Al redoble de tambores, que acentúan con su son grave los timbales, marchan ellos en dos largas hileras simulando píos cofrades. Avanzan enfundados en malolientes sayones y arrastran cadenas como delincuentes camino de galeras. Así es, a todos les espera el mar turbio, el vértice del temporal, la cruz de las tormentas, tripulando desde una oscura bodega, a fuerza de bogar remos, un navío de rumbo siempre incierto. Allí se les ha prometido libertad, una vida de selva profunda, de cuerpo próvido entre alimañas sueltas. Pero no es probable que lleguen mucho más allá del infierno. Por eso deben ser antes exhibidos, como carne propicia, como objeto de sacrificio, como ritual de castigo. Entre todos componen el ordenado espinazo de esta comitiva a la que con razón los espectadores denominan procesión del último día. Nadie de entre estos últimos ve en su destino trágico motivo de piedad ni aceptaría para ellos una solución misericordiosa. Nadie intenta tampoco encontrarles rostro y, si por casualidad lo encuentra, no espera verse sorprendido por su parecido familiar o por algún signo de cercanía. Con su ceño fruncido y agarrotado por el dolor, unos ojos que hacen aún arder sus aviesas intenciones y la boca atrapada en un gesto de desprecio y amargura, en la cara de cualquiera de ellos se adivina la de todos.
La calle se va viendo lentamente invadida por todos estos condenados. Llegan armados, pero esta vez de recios cirios, cuya tenue luz apenas les permite destacar entre las sombras. Engullidos por esa atmósfera espectral, al compás frenético que marcan los tambores, lo que todos los espectadores acaban viendo a su paso es una turba amenazante, pero sometida, que llega a la ciudad desde las belicosas aldeas de montaña. Por mucho que aparezcan rendidos, nadie espera que se despeguen, ahora en su derrota, de sus dioses feroces, de sus obediencias brutales, de sus costumbres ancestrales. Caminan mudos, pero hablan por ellos sus heridas, que aun después de la batalla siguen abiertas y parecen profundas. Algunos a duras penas logran avanzar, los más afortunados todavía renquean, casi todos rumian y aguantan su pesar en silencio, y no faltan los que dejan tras de sí un rastro de sangre oscura. Por su parte, los que aún aguantan enteros se ven obligados a tirar de un enorme y pesado carro en el que, dentro de una jaula de madera y sentado en un tosco trono, traen a rastras a su señor supremo. Aunque permanece impávido, dando muestras de innegable dignidad y compostura, todos los que a ambos lados asisten al desfile necesitan ver en él al monstruo vencido. Hay quien le increpa, hay quien le arroja inmundicias, hay quien para intimidarle enarbola un palo, hay quien le escupe a la cara.

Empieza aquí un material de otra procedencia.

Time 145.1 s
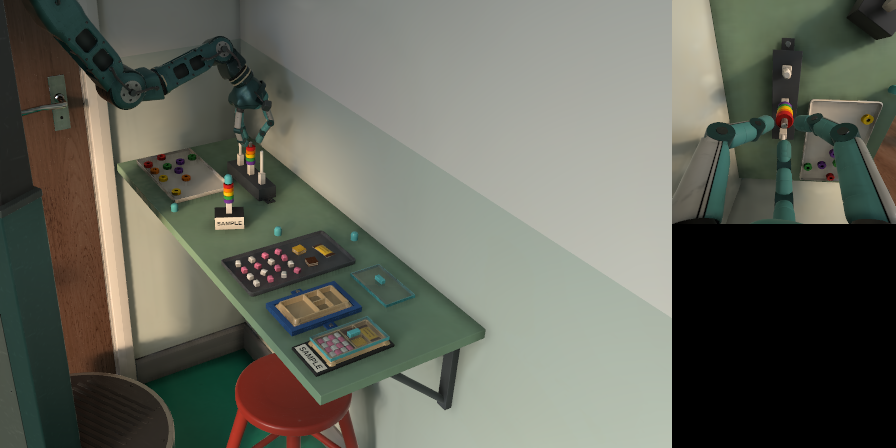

Como una marea oscura y silenciosa, cruza la comitiva la ciudad. Camino del puerto, de ella parece emerger el enjaulado, alzado en su sitial, como una figura casi sacra, como un dios fracasado, a punto de ser arrojado a los mares. Nadie parece guardar aprecio por ese ogro divino, sacado a la fuerza de su refugio en la montaña; su paseo concita todos los agravios que al cabo del tiempo ese público hoy vengativo y ayer pusilánime ha retenido. Aunque la luz apenas consigue iluminar esas dos orillas de la calle, todos lo ven, de manera que no cesan de surgir risas malévolas, puños airados y gritos humillantes. Es como si les reconfortara vivir su odio a oscuras, en multitudinario anonimato. Confían, eso sí, en perder pronto a todos esos penitentes de vista, haciendo buena y justa su condena, y en recibir desde otro cielo más favorable nueva protección divina. A pesar de sus deseos, saben que nada de esto podrá darse mientras ese enjaulado no acabe embarcado y a la deriva. De momento, todas sus miradas chocan contra la figura ambulante, contra esa imagen tan dura como cristalina que exhibe el denostado monstruo. Éste, lejos de rehuirlas, las devuelve como si de un espejo se tratara. Llegan hasta el fondo de la jaula donde todos pueden contemplarse y comprobar cómo sus miradas aceradas sólo revelan ansiedad, cómo están dominadas por un profundo temor. En el fondo temen ser tomados desde esa degradada cátedra por cofrades renegados. No es de extrañar, puesto que, en realidad, sólo su odio los distingue de quienes se reafirman como fieles seguidores. Con alivio ven esfumarse sus dudas, cuando ese triste leviatán, perdido en su fracaso y sin su aéreo brillo, es arrastrado por los suyos hasta el proceloso mar y enviado de ese modo al exilio.